Let E be a RWE given by $\alpha \doteq \beta $. Let $\alpha ^{\prime },\beta ^{\prime }$ be the shortest non-empty prefixes of α, β respectively such that ${var}(\alpha ^{\prime }) \cap {qv}(E) = {var}(\beta ^{\prime }) \cap {qv}(E)$. Let $E^{\prime }$ be the equation given by $\pi _{{qv}(E)}(\alpha ^{\prime }) \doteq \pi _{{qv}(E)}(\beta ^{\prime })$. Then $E^{\prime }$ is basic, and ${\mathscr{G}}^{\Rightarrow }_{[E^{\prime }]}$ is isomorphic to an isolated path compression of order |E| of ${\mathscr{G}}^{\Rightarrow }_{[E]}$.

Proof

Let $S = {qv}(\alpha ^{\prime } \doteq \beta ^{\prime })$. Firstly, we shall show that $\alpha ^{\prime } \doteq \beta ^{\prime }$ is indecomposable. Suppose for contradiction that $\alpha ^{\prime } \doteq \beta ^{\prime }$ is decomposable. Then there exist proper prefixes $\alpha ^{\prime \prime }, \beta ^{\prime \prime }$ of $\alpha ^{\prime }$ and $\beta ^{\prime }$ respectively such that ${var}(\alpha ^{\prime \prime }) \cap S = {var}(\beta ^{\prime \prime }) \cap S$. Then $\alpha ^{\prime \prime }$ and $\beta ^{\prime \prime }$ are proper prefixes of α and β, and since they are shorter than $\alpha ^{\prime }$ and $\beta ^{\prime }$, by our assumptions about $\alpha ^{\prime }$ and $\beta ^{\prime }$, we cannot have that ${var}(\alpha ^{\prime \prime }) \cap {qv}(E) = {var}(\beta ^{\prime \prime }) \cap {qv}(E)$. Consequently, either there exists $x \in {var}(\alpha ^{\prime \prime }) \cap {qv}(E)$ such that $ x\notin {var}(\beta ^{\prime \prime }) \cap {qv}(E)$ or there exists $x \in {var}(\beta ^{\prime \prime }) \cap {qv}(E)$ such that $x \notin {var}(\alpha ^{\prime \prime }) \cap {qv}(E)$. W.l.o.g. suppose the former is true. Then $x \notin {var}(\beta ^{\prime \prime })$, but since x ∈ qv(E), it follows from ${var}(\alpha ^{\prime }) \cap {qv}(E) = {var}(\beta ^{\prime }) \cap {qv}(E)$ that $x \in {var}(\beta ^{\prime })$. However, this implies that x ∈ S, and since $x \in {var}(\alpha ^{\prime \prime })$ but $x\notin {var}(\beta ^{\prime \prime })$, we arrive at a contradiction to our assumption that ${var}(\alpha ^{\prime \prime }) \cap S = {var}(\beta ^{\prime \prime }) \cap S$.

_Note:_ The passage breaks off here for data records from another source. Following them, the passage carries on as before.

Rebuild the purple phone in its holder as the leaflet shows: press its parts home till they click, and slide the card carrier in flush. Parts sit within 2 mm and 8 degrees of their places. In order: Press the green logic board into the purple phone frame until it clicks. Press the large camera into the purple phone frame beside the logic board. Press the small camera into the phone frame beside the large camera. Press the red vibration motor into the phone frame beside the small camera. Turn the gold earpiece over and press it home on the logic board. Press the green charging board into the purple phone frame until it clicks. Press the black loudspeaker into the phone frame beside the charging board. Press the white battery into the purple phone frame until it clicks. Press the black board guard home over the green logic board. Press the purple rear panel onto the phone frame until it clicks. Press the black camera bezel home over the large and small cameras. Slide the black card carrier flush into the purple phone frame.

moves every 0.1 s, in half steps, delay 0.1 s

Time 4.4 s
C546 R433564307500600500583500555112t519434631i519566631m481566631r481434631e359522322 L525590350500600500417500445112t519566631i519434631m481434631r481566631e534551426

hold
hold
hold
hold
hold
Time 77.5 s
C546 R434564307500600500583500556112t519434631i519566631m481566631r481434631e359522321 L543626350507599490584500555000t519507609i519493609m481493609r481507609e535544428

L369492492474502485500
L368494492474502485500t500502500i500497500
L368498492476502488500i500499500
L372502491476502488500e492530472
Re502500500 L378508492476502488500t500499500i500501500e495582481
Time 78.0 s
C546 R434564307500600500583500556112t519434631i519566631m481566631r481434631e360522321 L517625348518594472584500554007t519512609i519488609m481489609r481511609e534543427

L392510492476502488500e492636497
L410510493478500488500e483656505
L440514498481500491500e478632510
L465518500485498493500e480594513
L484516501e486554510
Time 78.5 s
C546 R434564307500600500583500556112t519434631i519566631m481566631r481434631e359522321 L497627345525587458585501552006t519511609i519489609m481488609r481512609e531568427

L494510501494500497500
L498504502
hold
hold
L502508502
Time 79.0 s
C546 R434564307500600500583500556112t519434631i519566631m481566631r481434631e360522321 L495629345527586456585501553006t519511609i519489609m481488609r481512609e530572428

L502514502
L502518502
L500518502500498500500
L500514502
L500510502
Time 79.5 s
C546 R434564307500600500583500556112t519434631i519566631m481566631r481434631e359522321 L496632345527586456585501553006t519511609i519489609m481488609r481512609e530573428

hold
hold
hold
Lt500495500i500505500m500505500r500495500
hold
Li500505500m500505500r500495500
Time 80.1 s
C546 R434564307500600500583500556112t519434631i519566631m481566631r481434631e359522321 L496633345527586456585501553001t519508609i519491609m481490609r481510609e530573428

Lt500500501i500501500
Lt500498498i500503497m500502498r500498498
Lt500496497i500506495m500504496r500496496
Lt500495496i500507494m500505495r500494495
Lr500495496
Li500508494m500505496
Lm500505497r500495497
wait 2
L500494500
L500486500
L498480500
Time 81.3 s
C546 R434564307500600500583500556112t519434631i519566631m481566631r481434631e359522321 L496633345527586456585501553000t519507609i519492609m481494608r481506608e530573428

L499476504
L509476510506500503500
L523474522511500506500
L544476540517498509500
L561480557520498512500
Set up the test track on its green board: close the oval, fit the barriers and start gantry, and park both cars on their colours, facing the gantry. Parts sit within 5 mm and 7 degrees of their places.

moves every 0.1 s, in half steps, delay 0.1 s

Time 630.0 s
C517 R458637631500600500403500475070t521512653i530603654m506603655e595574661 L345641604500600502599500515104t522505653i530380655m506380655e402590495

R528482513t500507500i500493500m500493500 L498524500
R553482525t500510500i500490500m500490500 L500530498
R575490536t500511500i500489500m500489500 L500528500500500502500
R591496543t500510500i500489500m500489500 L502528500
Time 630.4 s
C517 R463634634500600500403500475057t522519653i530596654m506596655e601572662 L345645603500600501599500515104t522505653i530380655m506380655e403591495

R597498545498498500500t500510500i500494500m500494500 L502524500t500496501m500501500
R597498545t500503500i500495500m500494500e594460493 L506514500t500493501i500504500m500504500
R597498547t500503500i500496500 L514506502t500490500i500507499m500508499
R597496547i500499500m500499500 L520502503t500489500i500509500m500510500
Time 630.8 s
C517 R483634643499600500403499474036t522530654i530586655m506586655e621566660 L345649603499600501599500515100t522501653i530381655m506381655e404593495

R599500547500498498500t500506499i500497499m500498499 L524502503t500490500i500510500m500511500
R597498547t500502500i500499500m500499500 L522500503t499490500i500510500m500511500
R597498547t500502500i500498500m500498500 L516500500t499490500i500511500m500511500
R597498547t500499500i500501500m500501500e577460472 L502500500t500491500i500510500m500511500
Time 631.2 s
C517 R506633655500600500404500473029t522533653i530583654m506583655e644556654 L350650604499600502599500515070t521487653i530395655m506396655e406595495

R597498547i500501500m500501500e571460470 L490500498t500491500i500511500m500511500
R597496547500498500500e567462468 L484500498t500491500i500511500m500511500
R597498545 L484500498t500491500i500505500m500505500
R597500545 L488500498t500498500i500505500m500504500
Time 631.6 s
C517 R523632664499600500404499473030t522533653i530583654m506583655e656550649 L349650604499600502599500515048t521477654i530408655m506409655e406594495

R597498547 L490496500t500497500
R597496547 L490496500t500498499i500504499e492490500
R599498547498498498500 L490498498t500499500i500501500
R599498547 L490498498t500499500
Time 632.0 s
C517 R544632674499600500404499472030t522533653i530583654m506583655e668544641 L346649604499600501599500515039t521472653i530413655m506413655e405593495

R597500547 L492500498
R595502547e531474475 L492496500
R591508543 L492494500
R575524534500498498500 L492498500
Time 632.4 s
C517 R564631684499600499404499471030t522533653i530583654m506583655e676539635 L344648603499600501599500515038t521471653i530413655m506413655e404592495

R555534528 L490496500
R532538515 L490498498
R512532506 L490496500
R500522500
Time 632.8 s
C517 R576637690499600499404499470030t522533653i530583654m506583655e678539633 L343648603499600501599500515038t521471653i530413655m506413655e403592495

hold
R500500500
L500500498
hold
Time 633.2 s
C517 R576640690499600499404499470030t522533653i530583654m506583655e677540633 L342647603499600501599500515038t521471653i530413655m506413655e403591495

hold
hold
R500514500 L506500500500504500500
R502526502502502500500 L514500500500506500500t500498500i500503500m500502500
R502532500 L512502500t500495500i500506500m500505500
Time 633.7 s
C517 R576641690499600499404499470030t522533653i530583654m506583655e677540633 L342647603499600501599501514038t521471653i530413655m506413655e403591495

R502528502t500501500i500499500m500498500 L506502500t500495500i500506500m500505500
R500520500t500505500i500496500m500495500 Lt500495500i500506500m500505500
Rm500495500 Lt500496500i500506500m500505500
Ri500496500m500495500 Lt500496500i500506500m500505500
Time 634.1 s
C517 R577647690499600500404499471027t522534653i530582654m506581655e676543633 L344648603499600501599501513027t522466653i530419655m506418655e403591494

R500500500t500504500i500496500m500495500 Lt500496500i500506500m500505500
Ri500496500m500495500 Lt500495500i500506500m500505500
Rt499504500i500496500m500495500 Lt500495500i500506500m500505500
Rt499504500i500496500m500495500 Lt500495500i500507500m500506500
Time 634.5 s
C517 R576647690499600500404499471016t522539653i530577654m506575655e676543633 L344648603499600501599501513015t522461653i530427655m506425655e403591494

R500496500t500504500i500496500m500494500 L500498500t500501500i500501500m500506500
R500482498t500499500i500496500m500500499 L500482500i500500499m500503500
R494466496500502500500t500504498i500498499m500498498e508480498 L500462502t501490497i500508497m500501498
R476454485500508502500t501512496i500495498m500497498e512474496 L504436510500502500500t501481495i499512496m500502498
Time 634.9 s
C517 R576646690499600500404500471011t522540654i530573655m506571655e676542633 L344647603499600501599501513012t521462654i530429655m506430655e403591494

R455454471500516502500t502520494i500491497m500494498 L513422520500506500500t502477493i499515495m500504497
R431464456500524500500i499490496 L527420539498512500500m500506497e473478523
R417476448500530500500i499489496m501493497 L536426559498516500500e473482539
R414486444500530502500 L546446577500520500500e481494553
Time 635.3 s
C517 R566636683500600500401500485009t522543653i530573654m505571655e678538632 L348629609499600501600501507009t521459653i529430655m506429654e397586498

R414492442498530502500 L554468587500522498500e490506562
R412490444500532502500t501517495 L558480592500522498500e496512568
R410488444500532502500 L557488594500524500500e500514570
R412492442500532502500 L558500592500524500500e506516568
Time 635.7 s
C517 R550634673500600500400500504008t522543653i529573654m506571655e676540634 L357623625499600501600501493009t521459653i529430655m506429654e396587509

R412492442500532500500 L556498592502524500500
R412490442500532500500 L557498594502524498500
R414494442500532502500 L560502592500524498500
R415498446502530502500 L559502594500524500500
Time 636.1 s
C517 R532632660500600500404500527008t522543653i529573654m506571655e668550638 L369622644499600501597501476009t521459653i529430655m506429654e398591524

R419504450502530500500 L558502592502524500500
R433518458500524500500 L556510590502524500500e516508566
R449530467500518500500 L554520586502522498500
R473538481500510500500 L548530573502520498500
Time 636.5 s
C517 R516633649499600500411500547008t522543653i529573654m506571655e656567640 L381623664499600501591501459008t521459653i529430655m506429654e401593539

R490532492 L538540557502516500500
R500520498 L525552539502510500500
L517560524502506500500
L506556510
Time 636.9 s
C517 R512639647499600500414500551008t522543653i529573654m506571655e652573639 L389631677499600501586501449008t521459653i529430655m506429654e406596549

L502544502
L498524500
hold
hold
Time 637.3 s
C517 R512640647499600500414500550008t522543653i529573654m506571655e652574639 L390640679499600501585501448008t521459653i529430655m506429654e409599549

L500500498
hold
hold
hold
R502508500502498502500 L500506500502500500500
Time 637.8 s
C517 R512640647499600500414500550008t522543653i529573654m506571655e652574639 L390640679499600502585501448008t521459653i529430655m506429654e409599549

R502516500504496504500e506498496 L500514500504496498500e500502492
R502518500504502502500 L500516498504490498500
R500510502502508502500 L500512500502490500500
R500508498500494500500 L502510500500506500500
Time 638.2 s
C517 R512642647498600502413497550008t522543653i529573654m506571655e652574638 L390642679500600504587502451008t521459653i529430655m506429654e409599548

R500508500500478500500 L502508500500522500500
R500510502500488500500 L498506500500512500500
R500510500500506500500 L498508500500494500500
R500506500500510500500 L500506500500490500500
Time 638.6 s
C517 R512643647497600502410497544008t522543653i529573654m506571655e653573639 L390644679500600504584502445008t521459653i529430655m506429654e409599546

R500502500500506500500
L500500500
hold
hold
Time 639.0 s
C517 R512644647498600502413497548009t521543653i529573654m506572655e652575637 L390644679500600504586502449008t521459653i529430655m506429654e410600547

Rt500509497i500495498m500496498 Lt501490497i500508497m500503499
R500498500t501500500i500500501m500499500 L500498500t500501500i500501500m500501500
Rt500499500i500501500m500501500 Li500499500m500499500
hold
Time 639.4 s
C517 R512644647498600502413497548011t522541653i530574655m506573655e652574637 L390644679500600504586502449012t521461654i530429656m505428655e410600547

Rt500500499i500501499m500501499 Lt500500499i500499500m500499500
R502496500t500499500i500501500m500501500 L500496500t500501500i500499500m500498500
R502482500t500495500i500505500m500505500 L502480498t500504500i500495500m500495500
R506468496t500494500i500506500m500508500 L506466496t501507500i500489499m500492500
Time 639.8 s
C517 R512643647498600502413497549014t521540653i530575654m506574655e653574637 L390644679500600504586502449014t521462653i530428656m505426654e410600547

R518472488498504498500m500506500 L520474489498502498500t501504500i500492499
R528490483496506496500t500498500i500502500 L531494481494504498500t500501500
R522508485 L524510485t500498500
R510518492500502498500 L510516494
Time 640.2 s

Now, let $E^{\prime \prime }$ be the equation given by $\pi _{S}(\alpha ^{\prime }) \doteq \pi _S(\beta ^{\prime })$. By the assumption that ${var}(\alpha ^{\prime }) \cap {qv}(E) = {var}(\beta ^{\prime }) \cap {qv}(E)$, there is no variable x ∈ qv(E)∖S occurring in $\alpha ^{\prime }$ or $\beta ^{\prime }$. Consequently, $E^{\prime \prime } = E^{\prime }$, and by Lemma 4.7, we have that ${\mathscr{G}}^{\Rightarrow }_{[E^{\prime }]}$ is isomorphic to an isolated path compression of order |E| of ${\mathscr{G}}^{\Rightarrow }_{[\alpha ^{\prime } \doteq \beta ^{\prime }]}$, which by Corollary 4.4 is isomorphic to ${\mathscr{G}}^{\Rightarrow }_{[E]}$. □

5 A Useful Invariant

When reasoning about the graphs ${\mathscr{G}}^{\Rightarrow }_{[E]}$, we need a way to help determine whether or not, for two equations E₁, E₂, we have E₁ ⇒^∗E₂. Showing the positive case that E₁ ⇒^∗E₂ can be achieved by simply finding an appropriate sequence of length-preserving Nielsen transformations from E₁ to E₂. However, showing that E₁⇏^∗E₂ presents more of a challenge: the naive way would be to enumerate all vertices in ${\mathscr{G}}^{\Rightarrow }_{[E_{1}]}$ and show that E₂ is not among them. However, this is not suitable for abstract reasoning, and, even in concrete cases, is inelegant and time-consuming.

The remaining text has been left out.